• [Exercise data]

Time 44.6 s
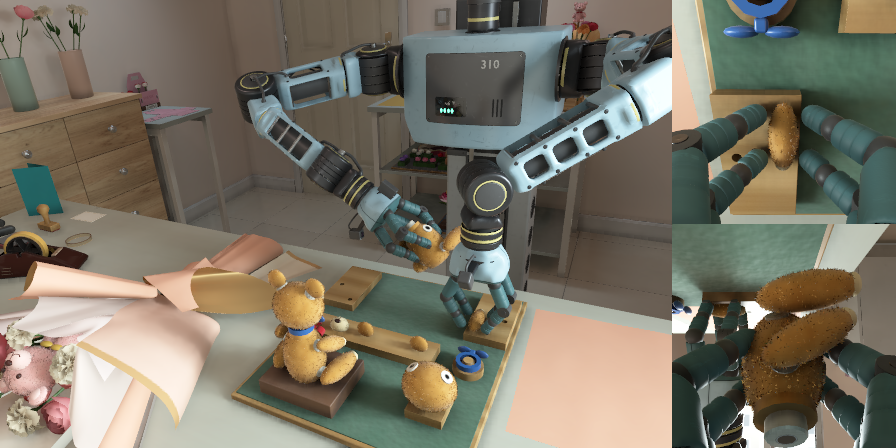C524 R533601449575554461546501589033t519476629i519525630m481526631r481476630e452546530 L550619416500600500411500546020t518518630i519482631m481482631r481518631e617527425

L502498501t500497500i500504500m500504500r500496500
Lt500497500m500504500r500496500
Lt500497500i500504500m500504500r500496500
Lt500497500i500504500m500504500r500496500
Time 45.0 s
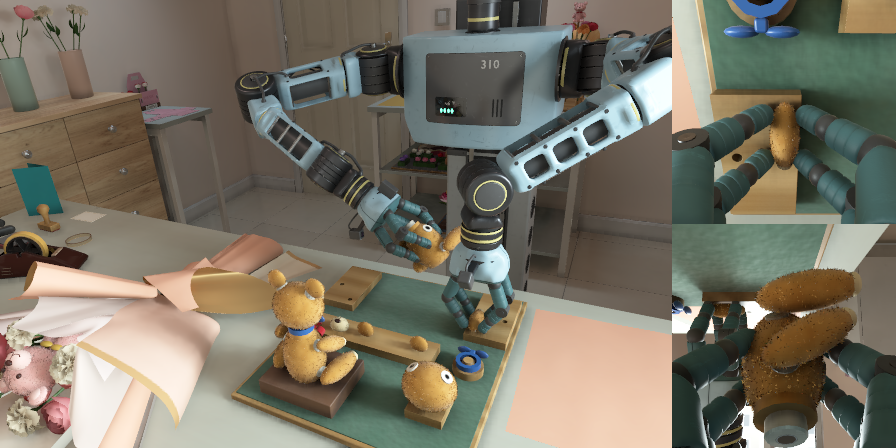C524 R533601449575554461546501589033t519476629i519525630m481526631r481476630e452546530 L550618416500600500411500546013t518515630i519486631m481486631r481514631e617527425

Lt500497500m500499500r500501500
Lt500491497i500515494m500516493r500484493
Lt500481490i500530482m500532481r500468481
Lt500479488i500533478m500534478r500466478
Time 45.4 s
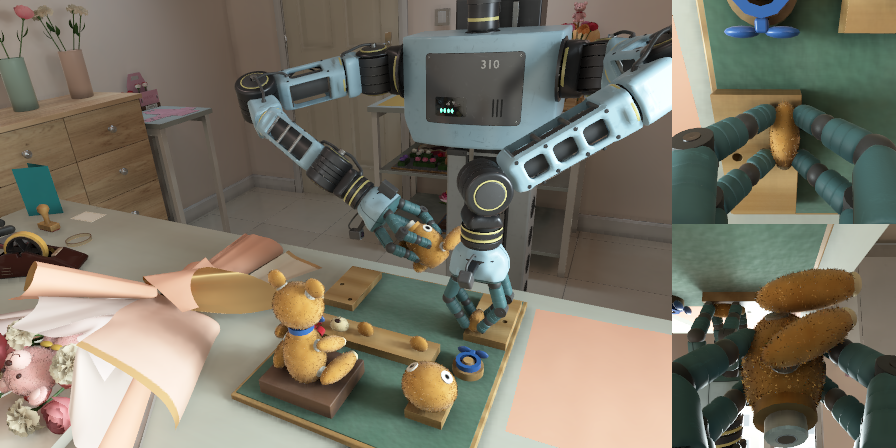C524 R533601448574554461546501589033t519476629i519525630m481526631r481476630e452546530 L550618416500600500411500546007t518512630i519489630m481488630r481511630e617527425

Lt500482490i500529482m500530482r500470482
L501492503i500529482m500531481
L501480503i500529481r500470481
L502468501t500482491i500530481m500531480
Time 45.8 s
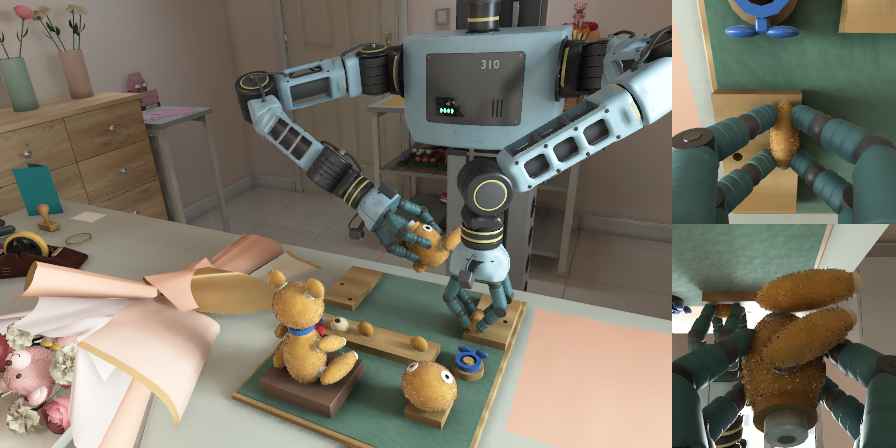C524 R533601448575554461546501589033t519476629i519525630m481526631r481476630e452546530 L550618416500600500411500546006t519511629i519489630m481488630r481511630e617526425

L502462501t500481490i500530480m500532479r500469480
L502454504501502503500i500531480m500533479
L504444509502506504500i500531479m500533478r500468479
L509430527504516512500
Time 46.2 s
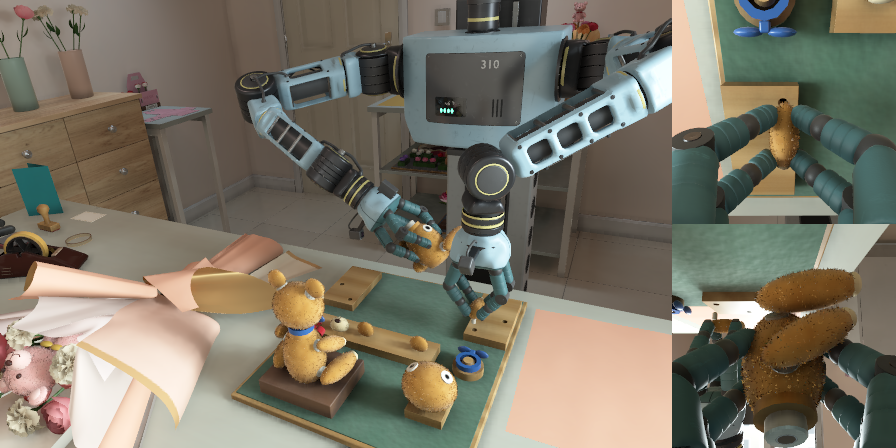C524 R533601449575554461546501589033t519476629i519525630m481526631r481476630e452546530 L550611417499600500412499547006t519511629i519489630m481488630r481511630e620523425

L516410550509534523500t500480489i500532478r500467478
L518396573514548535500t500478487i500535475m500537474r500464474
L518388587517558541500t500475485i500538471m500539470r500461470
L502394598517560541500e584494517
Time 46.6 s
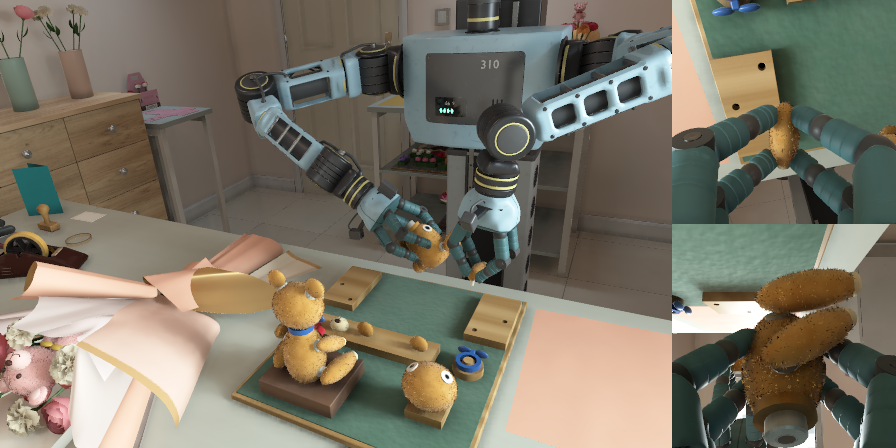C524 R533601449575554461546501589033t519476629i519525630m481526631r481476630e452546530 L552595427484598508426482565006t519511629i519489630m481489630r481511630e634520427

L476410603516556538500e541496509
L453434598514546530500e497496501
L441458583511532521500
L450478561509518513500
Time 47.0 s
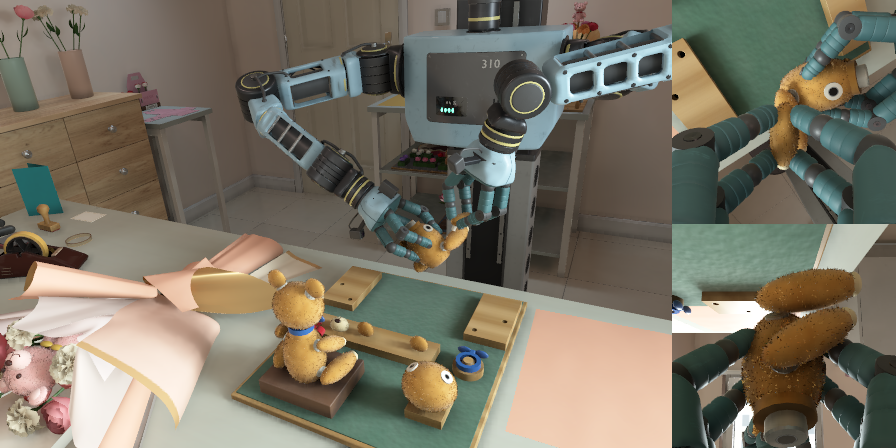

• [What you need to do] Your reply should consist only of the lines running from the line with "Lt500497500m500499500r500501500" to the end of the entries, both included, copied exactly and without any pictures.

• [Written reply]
Lt500497500m500499500r500501500
Lt500491497i500515494m500516493r500484493
Lt500481490i500530482m500532481r500468481
Lt500479488i500533478m500534478r500466478
Time 45.4 s
C524 R533601448574554461546501589033t519476629i519525630m481526631r481476630e452546530 L550618416500600500411500546007t518512630i519489630m481488630r481511630e617527425

Lt500482490i500529482m500530482r500470482
L501492503i500529482m500531481
L501480503i500529481r500470481
L502468501t500482491i500530481m500531480
Time 45.8 s
C524 R533601448575554461546501589033t519476629i519525630m481526631r481476630e452546530 L550618416500600500411500546006t519511629i519489630m481488630r481511630e617526425

L502462501t500481490i500530480m500532479r500469480
L502454504501502503500i500531480m500533479
L504444509502506504500i500531479m500533478r500468479
L509430527504516512500
Time 46.2 s
C524 R533601449575554461546501589033t519476629i519525630m481526631r481476630e452546530 L550611417499600500412499547006t519511629i519489630m481488630r481511630e620523425

L516410550509534523500t500480489i500532478r500467478
L518396573514548535500t500478487i500535475m500537474r500464474
L518388587517558541500t500475485i500538471m500539470r500461470
L502394598517560541500e584494517
Time 46.6 s
C524 R533601449575554461546501589033t519476629i519525630m481526631r481476630e452546530 L552595427484598508426482565006t519511629i519489630m481489630r481511630e634520427

L476410603516556538500e541496509
L453434598514546530500e497496501
L441458583511532521500
L450478561509518513500
Time 47.0 s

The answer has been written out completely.